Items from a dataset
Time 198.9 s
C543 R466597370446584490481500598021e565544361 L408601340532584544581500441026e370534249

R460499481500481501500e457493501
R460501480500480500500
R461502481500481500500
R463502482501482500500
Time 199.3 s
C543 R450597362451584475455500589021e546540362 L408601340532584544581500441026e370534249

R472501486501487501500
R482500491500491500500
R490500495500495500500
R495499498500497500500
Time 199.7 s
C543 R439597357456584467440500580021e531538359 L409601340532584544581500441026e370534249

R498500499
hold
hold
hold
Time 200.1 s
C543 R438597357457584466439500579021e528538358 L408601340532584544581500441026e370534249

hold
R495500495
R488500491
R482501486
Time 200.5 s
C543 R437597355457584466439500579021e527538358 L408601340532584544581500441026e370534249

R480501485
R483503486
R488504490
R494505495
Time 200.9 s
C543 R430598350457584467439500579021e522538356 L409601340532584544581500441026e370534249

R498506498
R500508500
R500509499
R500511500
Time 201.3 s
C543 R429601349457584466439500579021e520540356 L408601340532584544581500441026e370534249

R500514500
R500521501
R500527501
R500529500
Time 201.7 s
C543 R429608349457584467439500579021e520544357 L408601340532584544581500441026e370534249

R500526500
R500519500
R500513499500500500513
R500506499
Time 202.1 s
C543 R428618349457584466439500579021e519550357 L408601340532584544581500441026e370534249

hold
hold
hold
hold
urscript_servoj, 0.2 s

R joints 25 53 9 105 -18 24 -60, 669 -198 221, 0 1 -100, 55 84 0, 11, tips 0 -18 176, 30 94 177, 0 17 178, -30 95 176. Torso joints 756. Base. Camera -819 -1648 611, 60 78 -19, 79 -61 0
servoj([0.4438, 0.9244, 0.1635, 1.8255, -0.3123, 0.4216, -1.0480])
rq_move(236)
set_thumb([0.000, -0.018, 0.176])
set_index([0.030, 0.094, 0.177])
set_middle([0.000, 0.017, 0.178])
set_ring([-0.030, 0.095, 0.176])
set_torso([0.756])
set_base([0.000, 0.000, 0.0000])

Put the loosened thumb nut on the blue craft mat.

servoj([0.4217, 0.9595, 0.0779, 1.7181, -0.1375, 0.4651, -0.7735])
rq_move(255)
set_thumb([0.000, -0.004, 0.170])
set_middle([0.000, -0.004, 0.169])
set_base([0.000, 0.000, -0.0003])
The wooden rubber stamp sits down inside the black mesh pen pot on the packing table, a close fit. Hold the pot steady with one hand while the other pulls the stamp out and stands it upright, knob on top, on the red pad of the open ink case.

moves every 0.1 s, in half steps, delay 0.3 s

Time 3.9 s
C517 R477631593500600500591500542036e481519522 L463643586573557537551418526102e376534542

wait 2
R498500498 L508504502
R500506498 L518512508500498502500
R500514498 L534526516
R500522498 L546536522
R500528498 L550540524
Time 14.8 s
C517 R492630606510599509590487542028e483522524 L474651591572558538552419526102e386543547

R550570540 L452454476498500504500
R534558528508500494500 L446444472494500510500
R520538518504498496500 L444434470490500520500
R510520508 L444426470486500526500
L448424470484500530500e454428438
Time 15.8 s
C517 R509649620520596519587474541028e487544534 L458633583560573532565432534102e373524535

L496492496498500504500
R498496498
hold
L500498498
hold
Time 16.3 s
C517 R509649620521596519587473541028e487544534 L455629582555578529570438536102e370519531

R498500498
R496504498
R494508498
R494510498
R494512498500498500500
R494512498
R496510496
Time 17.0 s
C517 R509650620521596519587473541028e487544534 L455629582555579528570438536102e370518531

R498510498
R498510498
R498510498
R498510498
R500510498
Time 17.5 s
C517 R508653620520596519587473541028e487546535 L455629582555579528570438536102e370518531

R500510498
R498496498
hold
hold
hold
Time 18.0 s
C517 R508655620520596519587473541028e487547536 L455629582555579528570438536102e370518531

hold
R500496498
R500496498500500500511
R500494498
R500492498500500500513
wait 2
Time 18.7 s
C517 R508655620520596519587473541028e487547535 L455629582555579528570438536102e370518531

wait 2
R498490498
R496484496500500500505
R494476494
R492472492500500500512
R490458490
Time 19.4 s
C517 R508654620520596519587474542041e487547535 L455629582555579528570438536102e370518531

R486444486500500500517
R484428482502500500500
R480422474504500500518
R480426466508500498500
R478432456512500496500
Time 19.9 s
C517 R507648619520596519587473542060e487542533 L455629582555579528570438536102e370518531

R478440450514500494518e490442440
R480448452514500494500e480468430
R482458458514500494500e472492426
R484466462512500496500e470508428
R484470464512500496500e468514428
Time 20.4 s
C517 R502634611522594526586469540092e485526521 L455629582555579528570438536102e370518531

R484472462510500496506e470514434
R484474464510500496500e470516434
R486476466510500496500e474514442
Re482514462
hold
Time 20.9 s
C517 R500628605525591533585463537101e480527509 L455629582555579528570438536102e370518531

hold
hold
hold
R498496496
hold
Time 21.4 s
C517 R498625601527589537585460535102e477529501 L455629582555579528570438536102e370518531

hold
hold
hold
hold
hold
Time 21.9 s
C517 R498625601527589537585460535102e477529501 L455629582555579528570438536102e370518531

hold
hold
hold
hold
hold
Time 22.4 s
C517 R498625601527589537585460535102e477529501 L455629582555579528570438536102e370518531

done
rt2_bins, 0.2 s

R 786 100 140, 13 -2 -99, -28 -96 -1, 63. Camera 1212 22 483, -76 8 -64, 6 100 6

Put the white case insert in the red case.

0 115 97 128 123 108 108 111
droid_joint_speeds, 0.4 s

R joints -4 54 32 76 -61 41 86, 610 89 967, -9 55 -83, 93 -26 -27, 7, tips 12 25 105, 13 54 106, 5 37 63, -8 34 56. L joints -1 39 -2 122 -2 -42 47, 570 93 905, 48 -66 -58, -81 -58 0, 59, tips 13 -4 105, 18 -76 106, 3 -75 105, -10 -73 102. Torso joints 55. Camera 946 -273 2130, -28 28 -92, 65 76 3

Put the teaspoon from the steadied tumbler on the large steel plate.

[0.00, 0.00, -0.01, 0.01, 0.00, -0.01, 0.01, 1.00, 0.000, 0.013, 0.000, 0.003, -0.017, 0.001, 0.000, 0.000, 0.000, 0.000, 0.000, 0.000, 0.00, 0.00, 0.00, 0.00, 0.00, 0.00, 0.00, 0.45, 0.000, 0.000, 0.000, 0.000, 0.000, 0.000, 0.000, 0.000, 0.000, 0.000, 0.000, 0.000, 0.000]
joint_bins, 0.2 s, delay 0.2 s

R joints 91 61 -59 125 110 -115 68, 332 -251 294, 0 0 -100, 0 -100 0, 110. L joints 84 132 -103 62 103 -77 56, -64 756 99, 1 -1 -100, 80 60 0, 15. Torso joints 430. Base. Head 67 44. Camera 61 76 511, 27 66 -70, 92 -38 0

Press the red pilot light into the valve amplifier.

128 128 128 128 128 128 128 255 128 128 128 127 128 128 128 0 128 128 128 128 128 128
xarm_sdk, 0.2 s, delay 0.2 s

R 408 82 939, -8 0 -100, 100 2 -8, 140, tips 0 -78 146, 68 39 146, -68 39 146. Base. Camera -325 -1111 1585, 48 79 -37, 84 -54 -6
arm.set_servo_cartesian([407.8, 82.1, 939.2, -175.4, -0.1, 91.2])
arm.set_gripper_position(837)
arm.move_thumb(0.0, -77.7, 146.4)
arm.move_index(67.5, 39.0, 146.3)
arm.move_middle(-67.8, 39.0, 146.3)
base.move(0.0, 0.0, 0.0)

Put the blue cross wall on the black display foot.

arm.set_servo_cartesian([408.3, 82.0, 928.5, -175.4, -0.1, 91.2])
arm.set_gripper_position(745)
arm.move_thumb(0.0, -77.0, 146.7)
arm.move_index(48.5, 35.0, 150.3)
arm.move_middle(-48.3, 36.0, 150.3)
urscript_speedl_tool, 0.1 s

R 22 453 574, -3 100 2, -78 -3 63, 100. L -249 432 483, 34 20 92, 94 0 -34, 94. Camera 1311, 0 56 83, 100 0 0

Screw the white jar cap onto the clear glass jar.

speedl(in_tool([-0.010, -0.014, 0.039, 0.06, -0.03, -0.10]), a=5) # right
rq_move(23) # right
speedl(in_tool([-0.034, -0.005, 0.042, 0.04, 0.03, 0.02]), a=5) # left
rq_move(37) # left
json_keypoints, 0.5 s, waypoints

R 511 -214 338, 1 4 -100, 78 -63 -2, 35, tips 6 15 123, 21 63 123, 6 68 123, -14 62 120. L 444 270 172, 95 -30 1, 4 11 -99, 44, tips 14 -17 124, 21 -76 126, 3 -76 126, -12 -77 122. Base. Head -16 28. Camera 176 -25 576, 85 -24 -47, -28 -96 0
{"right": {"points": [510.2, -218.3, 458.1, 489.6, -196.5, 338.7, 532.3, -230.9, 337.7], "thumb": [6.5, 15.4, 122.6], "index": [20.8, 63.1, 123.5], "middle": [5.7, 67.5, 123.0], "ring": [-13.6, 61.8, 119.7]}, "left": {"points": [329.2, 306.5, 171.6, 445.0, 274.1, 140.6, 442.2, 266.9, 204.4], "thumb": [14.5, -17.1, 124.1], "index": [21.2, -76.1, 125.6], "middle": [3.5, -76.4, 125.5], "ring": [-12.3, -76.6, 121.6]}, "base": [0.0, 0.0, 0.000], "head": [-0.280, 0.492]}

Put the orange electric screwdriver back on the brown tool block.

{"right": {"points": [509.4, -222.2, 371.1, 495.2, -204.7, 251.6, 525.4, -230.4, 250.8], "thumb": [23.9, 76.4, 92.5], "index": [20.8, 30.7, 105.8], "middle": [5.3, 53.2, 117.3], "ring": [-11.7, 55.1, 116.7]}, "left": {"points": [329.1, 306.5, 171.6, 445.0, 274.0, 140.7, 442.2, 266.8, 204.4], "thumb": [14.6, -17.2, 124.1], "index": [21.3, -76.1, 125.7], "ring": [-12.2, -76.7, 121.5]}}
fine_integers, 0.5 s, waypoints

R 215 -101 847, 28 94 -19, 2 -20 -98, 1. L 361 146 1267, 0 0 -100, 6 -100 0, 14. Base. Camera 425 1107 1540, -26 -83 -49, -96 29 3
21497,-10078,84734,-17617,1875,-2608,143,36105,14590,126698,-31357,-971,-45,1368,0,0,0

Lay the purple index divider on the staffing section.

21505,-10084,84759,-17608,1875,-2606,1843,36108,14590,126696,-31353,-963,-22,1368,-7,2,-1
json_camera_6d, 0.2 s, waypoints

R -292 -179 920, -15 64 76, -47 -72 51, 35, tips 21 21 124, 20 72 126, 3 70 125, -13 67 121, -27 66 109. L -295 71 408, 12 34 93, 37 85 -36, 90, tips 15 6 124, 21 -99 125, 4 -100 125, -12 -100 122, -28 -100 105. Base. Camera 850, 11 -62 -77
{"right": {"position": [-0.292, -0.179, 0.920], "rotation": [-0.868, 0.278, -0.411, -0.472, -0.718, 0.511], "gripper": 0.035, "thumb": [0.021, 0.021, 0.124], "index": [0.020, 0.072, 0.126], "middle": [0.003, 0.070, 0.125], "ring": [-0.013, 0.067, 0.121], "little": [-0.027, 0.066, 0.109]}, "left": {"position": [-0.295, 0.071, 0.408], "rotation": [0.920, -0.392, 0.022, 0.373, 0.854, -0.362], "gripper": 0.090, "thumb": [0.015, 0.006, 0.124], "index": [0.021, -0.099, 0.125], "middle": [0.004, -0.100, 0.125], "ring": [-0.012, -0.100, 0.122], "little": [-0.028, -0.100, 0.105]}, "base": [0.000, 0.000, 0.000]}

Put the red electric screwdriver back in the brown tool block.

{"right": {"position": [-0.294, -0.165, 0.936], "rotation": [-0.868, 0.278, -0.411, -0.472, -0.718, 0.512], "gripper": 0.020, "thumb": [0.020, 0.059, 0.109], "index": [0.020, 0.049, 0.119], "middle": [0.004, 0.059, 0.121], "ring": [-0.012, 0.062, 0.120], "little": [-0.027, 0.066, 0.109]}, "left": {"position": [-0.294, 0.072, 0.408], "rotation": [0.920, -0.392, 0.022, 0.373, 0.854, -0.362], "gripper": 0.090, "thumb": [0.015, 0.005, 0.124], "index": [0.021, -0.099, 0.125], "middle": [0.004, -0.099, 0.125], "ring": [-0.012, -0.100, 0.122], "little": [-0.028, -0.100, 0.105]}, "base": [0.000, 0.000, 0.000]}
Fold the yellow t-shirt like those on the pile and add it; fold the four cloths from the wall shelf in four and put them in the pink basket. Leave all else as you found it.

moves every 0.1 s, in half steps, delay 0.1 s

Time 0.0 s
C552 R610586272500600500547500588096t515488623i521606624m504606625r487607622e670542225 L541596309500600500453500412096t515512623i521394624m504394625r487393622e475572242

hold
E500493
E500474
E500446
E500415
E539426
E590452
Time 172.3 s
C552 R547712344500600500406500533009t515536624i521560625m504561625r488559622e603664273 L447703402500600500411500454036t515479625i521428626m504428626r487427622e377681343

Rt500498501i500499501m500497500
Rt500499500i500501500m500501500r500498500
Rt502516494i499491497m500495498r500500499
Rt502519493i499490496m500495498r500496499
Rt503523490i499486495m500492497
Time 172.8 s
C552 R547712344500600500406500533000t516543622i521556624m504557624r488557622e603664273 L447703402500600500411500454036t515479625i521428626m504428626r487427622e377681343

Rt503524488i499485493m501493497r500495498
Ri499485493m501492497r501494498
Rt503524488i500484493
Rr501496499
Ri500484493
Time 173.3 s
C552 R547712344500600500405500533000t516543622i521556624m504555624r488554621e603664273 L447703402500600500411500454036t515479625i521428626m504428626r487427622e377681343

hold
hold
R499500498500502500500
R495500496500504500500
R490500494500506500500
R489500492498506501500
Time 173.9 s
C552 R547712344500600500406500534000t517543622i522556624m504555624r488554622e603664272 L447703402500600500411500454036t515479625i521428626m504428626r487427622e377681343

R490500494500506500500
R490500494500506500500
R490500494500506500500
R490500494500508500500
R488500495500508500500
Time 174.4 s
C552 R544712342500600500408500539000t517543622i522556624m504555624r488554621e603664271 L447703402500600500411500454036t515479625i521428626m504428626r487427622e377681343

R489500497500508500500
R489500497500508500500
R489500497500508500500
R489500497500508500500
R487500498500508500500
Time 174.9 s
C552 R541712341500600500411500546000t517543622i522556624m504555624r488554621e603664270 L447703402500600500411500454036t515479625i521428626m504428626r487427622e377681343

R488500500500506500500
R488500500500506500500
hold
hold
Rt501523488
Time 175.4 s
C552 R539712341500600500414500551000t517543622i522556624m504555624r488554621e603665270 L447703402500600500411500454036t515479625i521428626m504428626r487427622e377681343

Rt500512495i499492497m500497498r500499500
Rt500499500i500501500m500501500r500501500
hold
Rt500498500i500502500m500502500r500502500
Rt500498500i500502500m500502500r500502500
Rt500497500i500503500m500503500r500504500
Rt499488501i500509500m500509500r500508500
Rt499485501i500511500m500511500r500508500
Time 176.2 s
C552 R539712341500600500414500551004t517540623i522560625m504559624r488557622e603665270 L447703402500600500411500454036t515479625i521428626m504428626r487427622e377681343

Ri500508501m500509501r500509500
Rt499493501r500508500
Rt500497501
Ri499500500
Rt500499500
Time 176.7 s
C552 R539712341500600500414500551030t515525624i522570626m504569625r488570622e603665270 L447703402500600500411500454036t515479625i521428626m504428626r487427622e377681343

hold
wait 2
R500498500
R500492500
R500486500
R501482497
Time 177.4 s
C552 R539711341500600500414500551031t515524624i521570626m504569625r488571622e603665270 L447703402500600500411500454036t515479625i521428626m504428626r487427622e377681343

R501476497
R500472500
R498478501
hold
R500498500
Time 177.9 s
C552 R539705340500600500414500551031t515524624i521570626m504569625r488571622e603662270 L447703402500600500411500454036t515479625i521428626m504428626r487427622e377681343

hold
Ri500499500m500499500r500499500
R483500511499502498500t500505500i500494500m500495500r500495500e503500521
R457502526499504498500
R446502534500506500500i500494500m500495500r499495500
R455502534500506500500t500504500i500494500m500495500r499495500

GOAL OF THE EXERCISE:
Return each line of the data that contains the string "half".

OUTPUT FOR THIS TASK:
moves every 0.1 s, in half steps, delay 0.3 s
moves every 0.1 s, in half steps, delay 0.1 s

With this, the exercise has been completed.